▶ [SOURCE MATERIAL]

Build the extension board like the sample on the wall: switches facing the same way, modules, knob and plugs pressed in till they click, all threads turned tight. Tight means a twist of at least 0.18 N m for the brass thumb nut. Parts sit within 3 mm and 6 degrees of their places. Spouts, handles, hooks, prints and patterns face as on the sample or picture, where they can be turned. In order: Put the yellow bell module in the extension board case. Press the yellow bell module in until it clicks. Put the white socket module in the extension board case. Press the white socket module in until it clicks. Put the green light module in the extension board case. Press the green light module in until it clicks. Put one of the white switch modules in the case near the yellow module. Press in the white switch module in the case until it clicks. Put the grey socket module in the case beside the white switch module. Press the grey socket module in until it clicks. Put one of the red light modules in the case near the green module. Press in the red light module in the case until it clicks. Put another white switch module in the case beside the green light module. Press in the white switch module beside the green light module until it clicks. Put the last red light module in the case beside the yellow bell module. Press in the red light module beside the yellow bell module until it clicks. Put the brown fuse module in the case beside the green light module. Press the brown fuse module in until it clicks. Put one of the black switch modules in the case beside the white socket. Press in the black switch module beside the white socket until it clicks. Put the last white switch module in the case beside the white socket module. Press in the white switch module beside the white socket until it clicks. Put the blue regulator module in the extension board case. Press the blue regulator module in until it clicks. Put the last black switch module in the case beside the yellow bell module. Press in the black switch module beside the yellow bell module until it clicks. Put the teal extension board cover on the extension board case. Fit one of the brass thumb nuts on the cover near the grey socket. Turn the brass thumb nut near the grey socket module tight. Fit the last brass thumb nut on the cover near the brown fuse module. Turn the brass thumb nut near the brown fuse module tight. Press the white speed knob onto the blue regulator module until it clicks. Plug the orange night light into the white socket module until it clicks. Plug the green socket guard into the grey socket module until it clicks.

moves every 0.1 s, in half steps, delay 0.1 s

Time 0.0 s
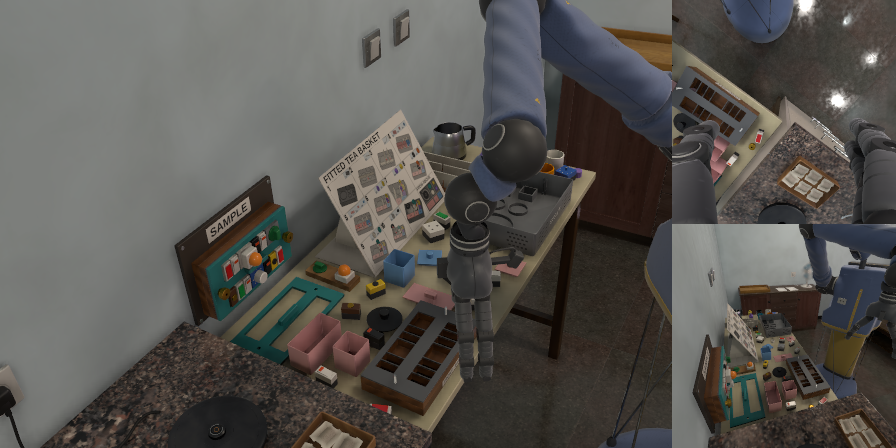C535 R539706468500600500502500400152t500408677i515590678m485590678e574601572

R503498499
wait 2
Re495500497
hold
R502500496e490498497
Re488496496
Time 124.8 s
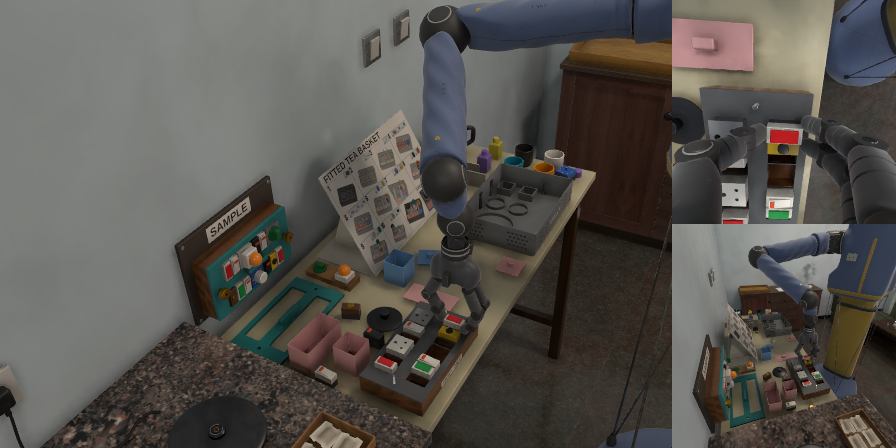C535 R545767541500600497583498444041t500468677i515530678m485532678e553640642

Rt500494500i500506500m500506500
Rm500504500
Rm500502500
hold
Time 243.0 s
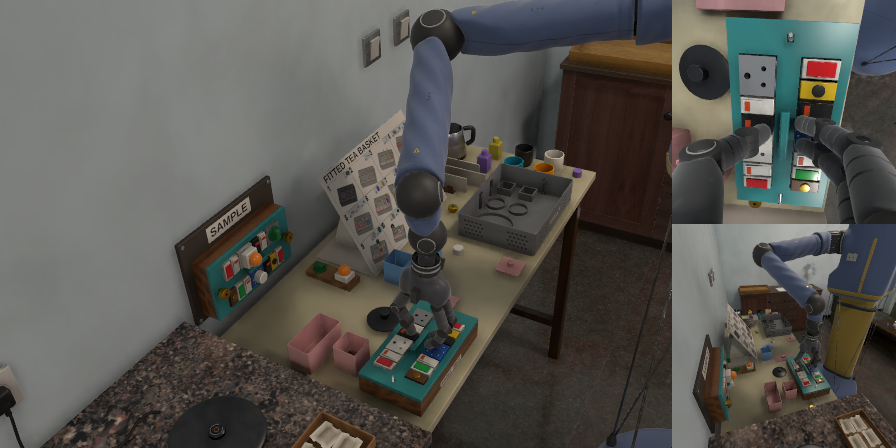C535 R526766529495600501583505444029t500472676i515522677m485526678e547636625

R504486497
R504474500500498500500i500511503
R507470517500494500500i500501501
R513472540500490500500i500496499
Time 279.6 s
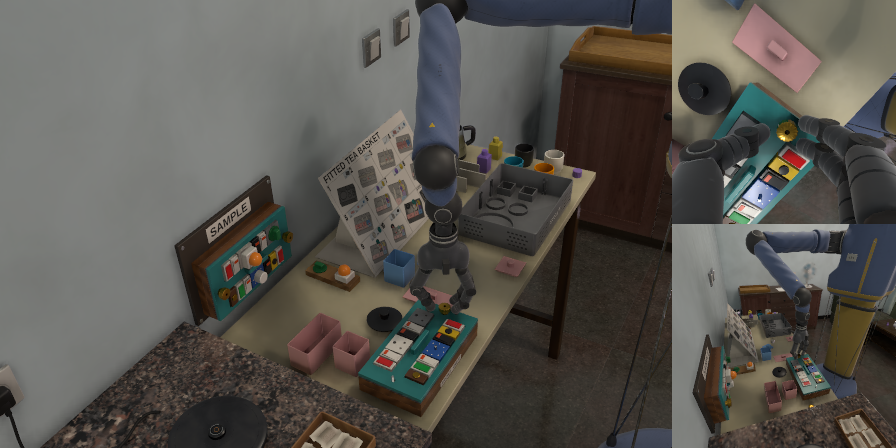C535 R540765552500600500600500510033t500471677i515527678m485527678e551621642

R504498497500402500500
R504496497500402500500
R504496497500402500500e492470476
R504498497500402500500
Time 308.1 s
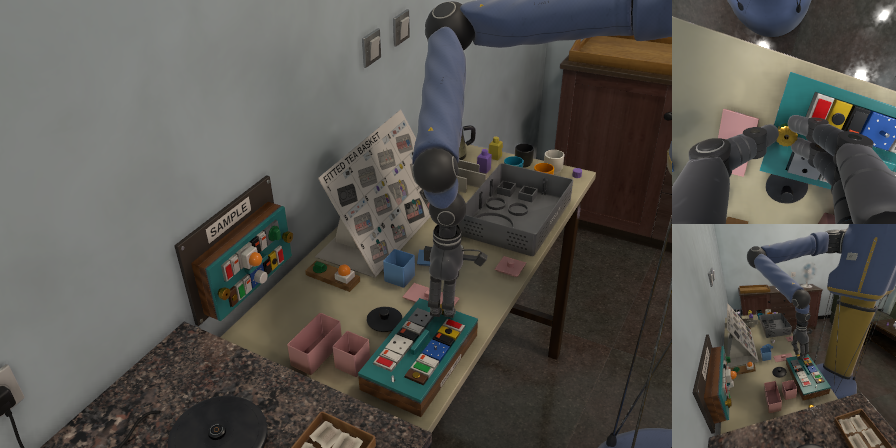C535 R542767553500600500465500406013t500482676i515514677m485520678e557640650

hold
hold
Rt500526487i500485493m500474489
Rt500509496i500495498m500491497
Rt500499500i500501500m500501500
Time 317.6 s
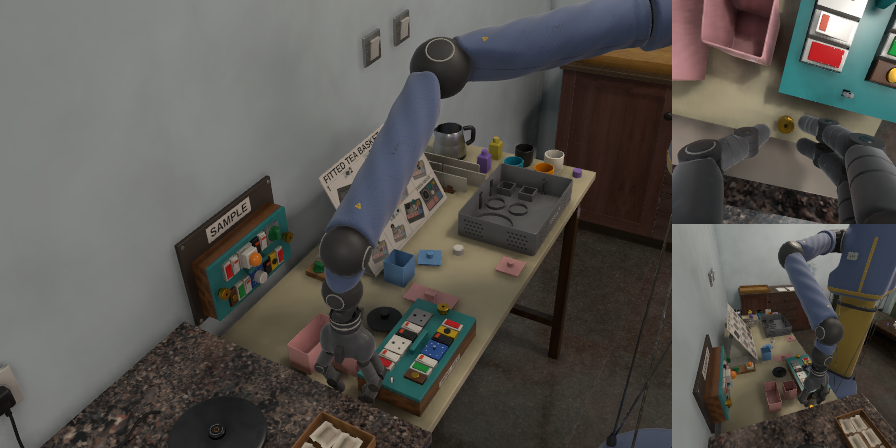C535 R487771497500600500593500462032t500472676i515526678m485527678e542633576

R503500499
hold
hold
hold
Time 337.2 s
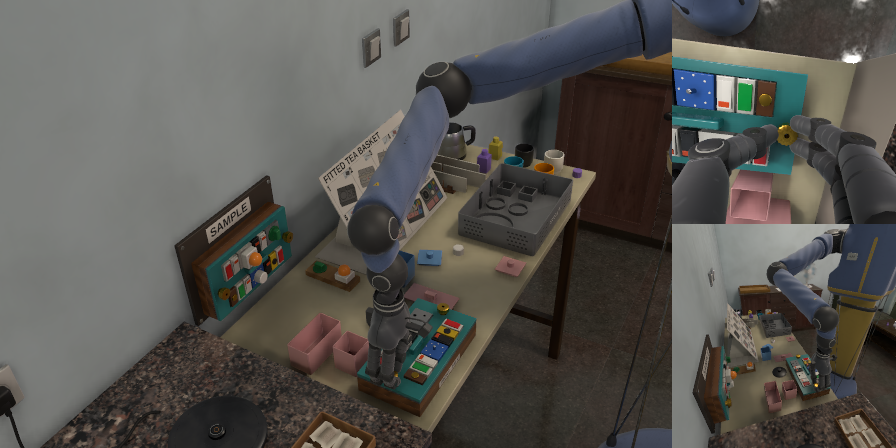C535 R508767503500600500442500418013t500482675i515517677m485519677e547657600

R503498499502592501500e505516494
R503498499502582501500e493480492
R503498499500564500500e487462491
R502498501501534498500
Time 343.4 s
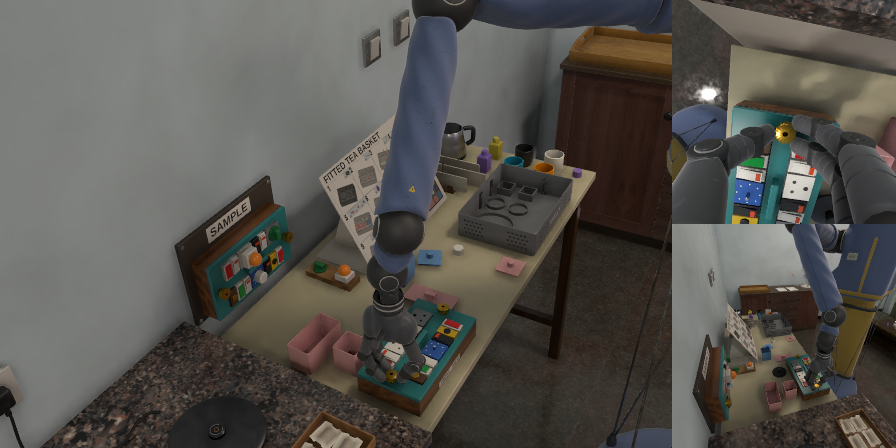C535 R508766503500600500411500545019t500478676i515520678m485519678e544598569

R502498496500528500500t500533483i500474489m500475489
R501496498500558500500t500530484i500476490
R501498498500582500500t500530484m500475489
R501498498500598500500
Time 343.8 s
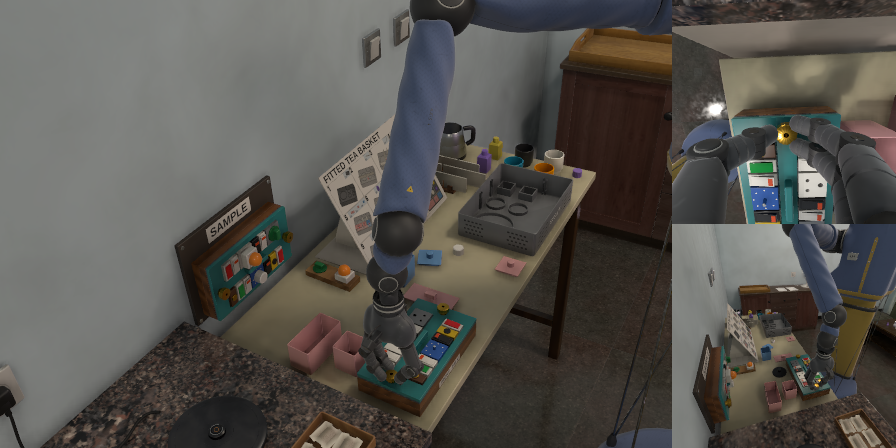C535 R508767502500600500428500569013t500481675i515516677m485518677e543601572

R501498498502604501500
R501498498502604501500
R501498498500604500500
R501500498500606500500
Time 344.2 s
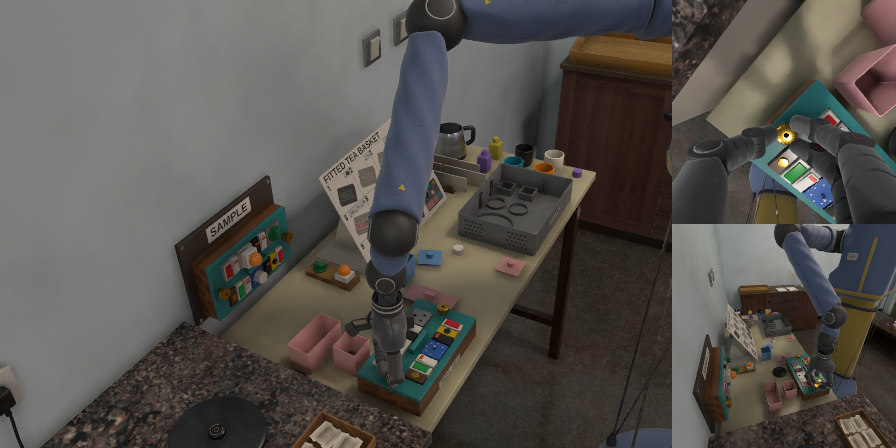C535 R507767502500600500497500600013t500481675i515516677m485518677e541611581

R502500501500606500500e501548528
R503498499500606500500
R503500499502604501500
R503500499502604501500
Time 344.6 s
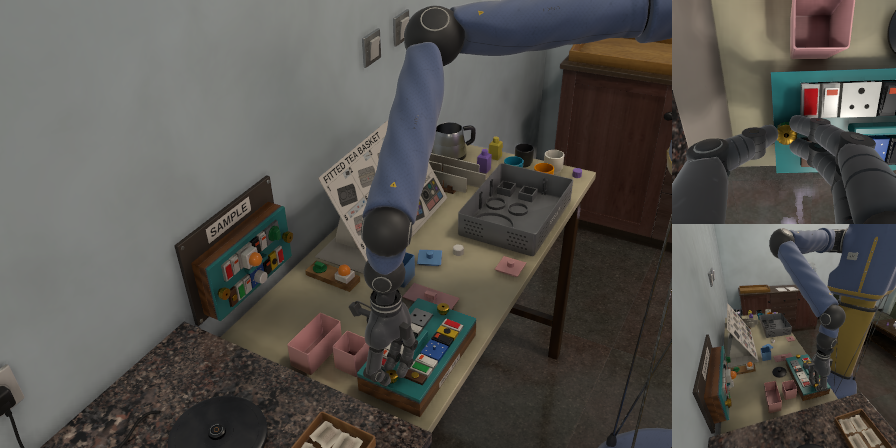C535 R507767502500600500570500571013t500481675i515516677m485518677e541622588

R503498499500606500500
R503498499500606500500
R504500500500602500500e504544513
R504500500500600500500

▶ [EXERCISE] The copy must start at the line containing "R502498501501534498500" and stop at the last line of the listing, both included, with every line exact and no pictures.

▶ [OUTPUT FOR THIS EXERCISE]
R502498501501534498500
Time 343.4 s
C535 R508766503500600500411500545019t500478676i515520678m485519678e544598569

R502498496500528500500t500533483i500474489m500475489
R501496498500558500500t500530484i500476490
R501498498500582500500t500530484m500475489
R501498498500598500500
Time 343.8 s
C535 R508767502500600500428500569013t500481675i515516677m485518677e543601572

R501498498502604501500
R501498498502604501500
R501498498500604500500
R501500498500606500500
Time 344.2 s
C535 R507767502500600500497500600013t500481675i515516677m485518677e541611581

R502500501500606500500e501548528
R503498499500606500500
R503500499502604501500
R503500499502604501500
Time 344.6 s
C535 R507767502500600500570500571013t500481675i515516677m485518677e541622588

R503498499500606500500
R503498499500606500500
R504500500500602500500e504544513
R504500500500600500500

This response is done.